Read my words again. I didn't say your problem was a memory problem. I did say that hardware problems can cause memory corruption. You can have memory corruption due to DIMM errors, bad caps, a wonky NIC card that overwrites RAM through DMA, etc. You have a hardware problem and all bets are off.

OrphanAudio · Jan 16, 2024

Read my words again. I didn't say your problem was a memory problem. I did say that hardware problems can cause memory corruption. You can have memory corruption due to DIMM errors, bad caps, a wonky NIC card that overwrites RAM through DMA, etc. You have a hardware problem and all bets are off.

Yes, I missed the intention of your post.
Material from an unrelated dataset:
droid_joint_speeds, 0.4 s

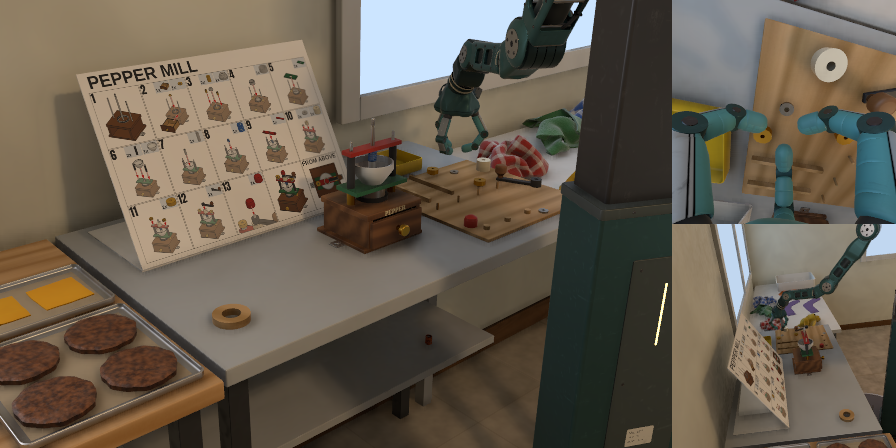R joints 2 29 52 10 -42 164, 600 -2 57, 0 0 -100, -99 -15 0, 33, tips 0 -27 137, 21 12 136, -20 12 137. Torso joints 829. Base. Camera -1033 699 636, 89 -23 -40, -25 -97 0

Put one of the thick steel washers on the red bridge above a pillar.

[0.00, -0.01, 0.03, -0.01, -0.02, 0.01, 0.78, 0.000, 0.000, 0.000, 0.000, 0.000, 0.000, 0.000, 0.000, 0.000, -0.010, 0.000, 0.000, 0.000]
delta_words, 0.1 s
I will keep an eye out for data damage that could have been caused by transient hardware glitches.

I was finally able to burn an amd64-bootonly.iso image to a USB stick (using Etcher software) and managed to get my machine to boot from it in Live-CD mode.
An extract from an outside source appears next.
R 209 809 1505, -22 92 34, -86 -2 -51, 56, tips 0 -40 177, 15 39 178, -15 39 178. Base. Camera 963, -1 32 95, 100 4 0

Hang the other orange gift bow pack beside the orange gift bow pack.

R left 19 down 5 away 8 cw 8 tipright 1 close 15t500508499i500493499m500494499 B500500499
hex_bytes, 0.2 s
The current road-blocks are:
-I cannot find any mention of the default username and password in the online docs so I can actually enter the user interface, query logs and determine zpool status for a full recovery.
-I was only able to boot from the USB disc after completely disabling the NVMe boot drive. Placing the NVMe drive later in the boot order did not work.
I am not sure why this is happening (MB hardware setting or perhaps the USB drive simply took too long to convince the Bios to boot from it...??), but I have to resolve this as well or I will not be able access any logs to determine the reason for the original crash.

(edit) more data:
I was able to get a rescue boot with the NVMe present and shell to a # prompt, but no idea how to mount/access the NVMe or raid volumes (again my noob status raises it head, but I suppose if I bang my skull against this enough I will figure it out).
I reviewed the FAQ for ideas and attempted to use mount -urw / followed by mount -a/,... but no joy. I expect there are some large holes to fill in my knowledge base so any suggestions are welcome for mounting and inspecting condition of the drives.
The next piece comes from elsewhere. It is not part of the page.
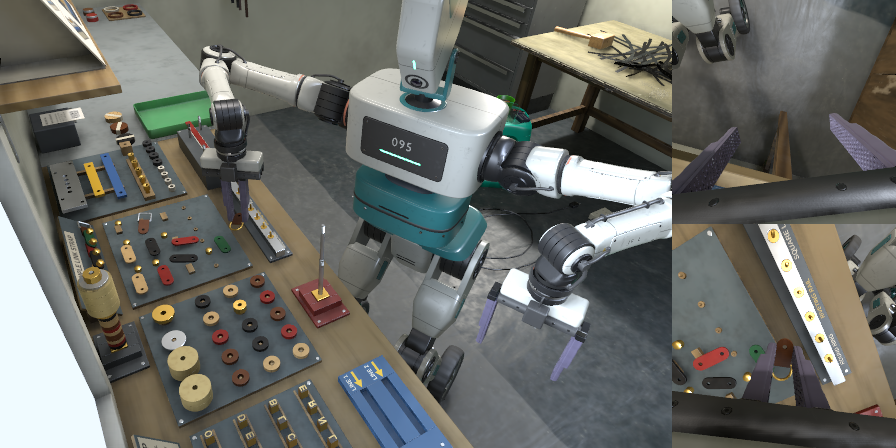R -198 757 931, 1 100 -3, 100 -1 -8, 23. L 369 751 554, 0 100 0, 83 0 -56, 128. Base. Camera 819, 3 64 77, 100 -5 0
As always, thank you in advance for your kind assistance.

Tieks · Jan 17, 2024

OrphanAudio said:
I was able to get a rescue boot with the NVMe present and shell to a # prompt, but no idea how to mount/access the NVMe or raid volumes

Replacing your MB may have changed drive designations/numbering. That may invalidate the contents of /etc/fstab, which causes mount -a to fail. If mount -urw does work it will allow you to edit and save /etc/fstab using /usr/bin/ee. Try to comment out all references to NVMe by placing a # sign in front of the lines. Save and reboot. Then scroll through the output of dmesg to find your NVMe drives, see if they have matching entries under /dev and correct file /etc/fstab accordingly. See man fstab() and man mount() for info.

bigbrother · Jan 18, 2024

when you boot, issue a
dmesg | more
and read the info, there you can see what discs are identified, like
ada0: Serial Number S7EWNJ0W478457N
ada0: 150.000MB/s transfers (SATA 1.x, UDMA5, PIO 512bytes)
ada0: 476940MB (976773168 512 byte sectors)

after locating the disk (in my example ada0), see the /dev/ for the partitions discovered, like
ls -la /dev/ada0*
is you see the 's1' like /dev/ada0s1 and other then perhaps you are using disklabels on FFS, so just issue a similar command with the following
disklabel /dev/ada0s1
and then you can continuing with fsck and mount.